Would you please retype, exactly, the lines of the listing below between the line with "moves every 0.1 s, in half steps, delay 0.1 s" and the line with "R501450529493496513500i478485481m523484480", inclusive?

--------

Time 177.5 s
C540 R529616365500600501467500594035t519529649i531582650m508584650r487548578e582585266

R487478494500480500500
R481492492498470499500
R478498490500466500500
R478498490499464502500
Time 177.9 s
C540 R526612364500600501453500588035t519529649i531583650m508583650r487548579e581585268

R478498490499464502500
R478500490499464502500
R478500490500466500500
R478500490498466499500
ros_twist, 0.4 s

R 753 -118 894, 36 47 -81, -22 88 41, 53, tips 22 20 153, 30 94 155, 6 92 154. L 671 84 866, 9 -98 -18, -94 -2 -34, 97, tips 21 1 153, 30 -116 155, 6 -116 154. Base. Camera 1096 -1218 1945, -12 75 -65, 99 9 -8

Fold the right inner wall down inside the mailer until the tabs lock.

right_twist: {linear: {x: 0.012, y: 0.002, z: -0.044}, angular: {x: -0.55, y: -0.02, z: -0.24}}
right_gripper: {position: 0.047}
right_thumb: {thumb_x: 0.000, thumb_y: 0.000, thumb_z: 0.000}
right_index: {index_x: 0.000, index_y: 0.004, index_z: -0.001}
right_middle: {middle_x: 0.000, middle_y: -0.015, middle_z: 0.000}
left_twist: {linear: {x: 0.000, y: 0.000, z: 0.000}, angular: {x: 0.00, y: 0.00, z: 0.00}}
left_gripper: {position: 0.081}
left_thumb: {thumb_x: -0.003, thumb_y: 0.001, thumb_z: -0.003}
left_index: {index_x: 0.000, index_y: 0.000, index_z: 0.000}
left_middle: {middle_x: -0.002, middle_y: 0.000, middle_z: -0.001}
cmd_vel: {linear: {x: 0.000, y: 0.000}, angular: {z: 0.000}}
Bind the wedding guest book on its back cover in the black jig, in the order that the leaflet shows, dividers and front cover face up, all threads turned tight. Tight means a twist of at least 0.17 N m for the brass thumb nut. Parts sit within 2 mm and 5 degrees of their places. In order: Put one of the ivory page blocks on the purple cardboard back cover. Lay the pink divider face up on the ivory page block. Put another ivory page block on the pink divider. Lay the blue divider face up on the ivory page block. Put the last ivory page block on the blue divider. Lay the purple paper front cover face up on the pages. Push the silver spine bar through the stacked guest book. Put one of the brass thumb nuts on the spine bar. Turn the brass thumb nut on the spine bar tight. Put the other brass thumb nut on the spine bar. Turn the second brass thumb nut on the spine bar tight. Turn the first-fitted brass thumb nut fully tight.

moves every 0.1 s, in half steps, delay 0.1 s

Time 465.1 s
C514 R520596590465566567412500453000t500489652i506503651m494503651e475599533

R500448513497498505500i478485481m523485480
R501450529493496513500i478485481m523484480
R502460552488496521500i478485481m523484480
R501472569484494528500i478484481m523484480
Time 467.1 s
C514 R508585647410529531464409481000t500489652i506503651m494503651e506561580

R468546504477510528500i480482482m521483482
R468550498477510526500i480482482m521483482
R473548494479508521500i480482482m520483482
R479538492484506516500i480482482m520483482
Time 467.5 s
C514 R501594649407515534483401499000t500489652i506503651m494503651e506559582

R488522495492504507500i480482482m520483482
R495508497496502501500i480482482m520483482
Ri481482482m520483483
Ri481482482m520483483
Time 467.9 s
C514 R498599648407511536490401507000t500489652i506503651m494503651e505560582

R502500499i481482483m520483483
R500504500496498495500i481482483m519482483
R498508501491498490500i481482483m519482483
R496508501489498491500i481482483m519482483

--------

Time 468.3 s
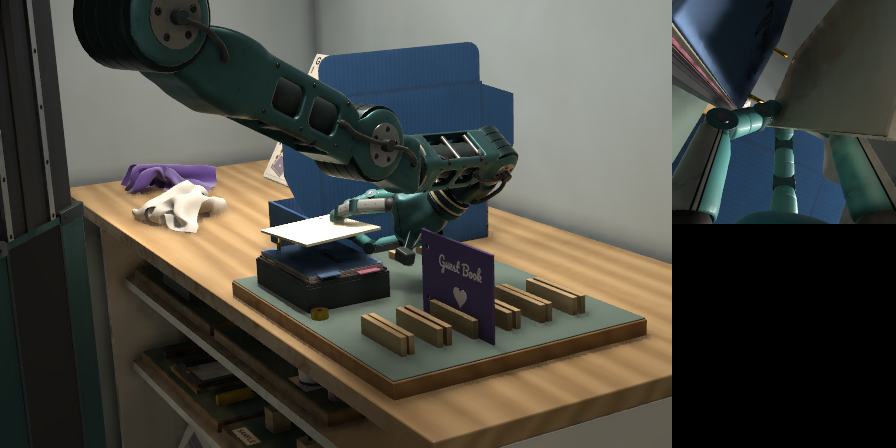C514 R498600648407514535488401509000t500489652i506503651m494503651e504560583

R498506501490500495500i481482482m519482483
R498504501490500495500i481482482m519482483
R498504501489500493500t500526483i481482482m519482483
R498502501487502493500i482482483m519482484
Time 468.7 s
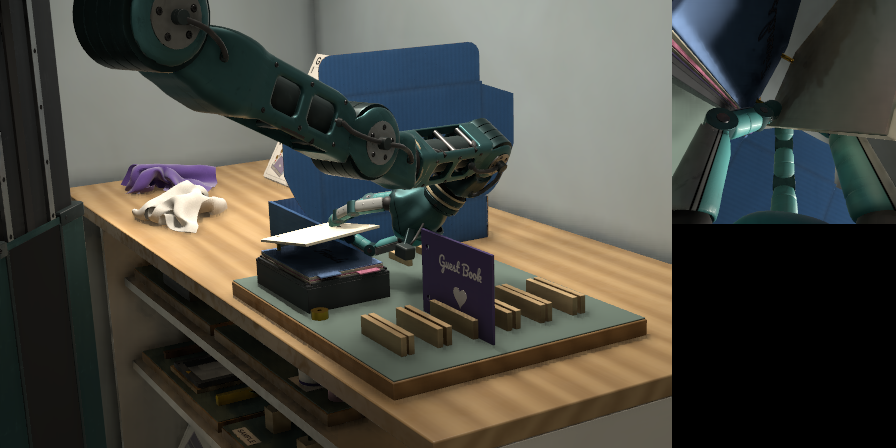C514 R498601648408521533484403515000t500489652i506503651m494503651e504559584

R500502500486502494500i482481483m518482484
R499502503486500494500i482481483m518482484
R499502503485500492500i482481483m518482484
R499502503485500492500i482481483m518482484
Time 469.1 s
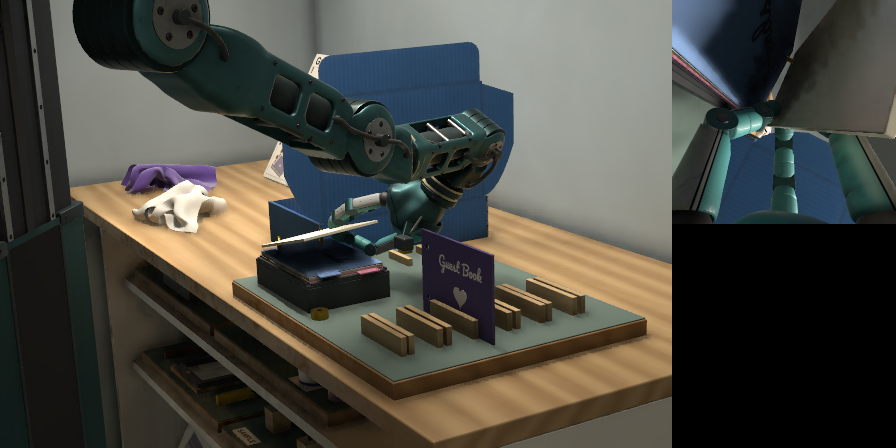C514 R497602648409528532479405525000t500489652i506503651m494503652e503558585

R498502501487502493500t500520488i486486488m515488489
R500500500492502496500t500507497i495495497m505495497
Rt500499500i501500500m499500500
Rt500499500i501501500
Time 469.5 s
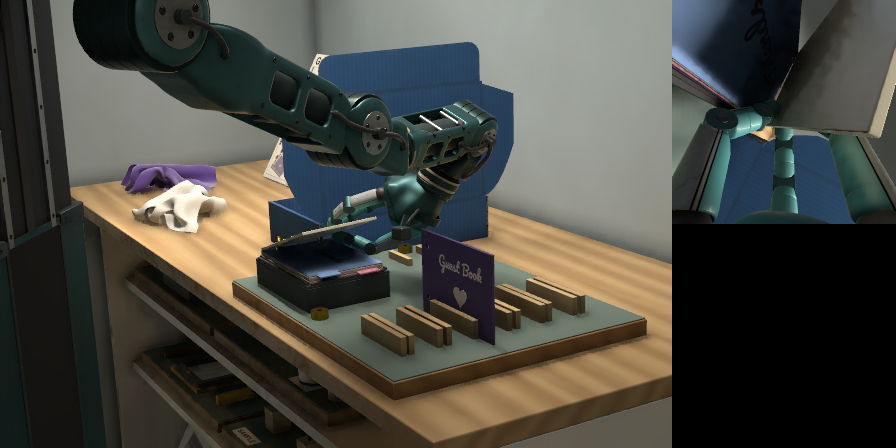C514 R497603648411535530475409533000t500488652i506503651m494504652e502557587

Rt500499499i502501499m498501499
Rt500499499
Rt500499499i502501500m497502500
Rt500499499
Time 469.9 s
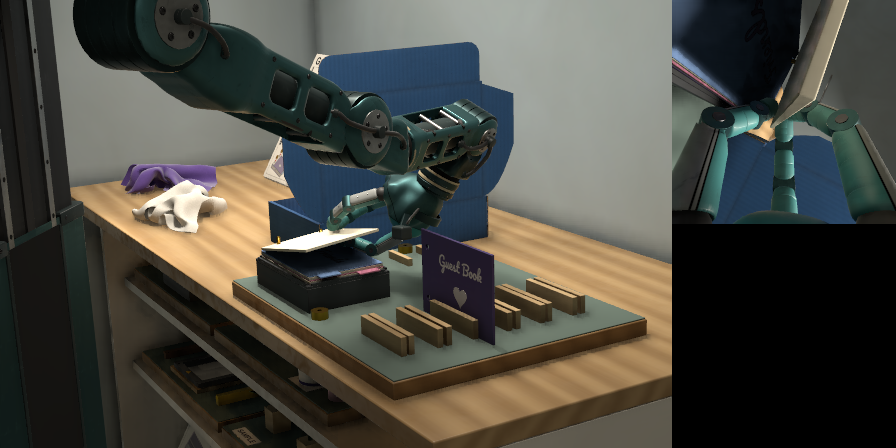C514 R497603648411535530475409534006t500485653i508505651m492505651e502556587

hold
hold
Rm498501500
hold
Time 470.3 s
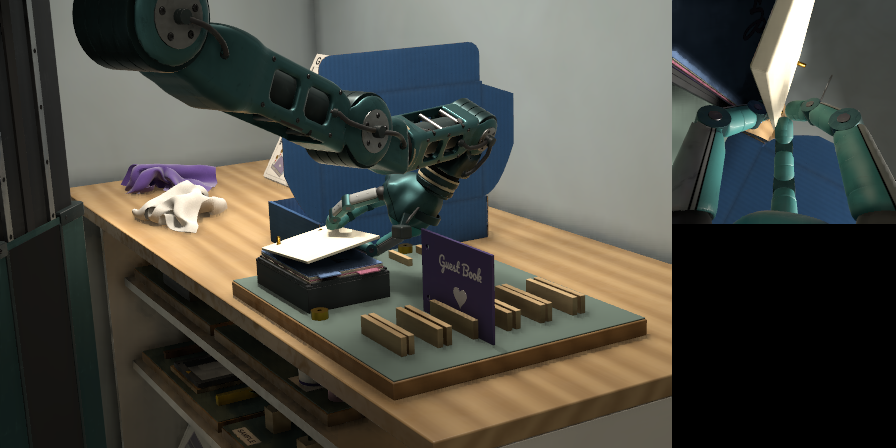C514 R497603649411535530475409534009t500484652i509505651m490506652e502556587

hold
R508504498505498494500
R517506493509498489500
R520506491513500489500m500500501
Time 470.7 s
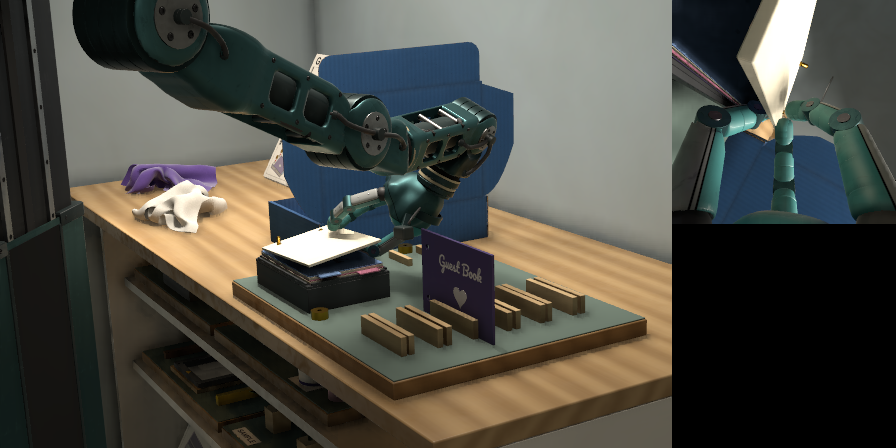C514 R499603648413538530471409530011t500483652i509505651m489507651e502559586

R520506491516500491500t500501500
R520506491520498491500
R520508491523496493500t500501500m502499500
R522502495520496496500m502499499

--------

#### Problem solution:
moves every 0.1 s, in half steps, delay 0.1 s

Time 465.1 s
C514 R520596590465566567412500453000t500489652i506503651m494503651e475599533

R500448513497498505500i478485481m523485480
R501450529493496513500i478485481m523484480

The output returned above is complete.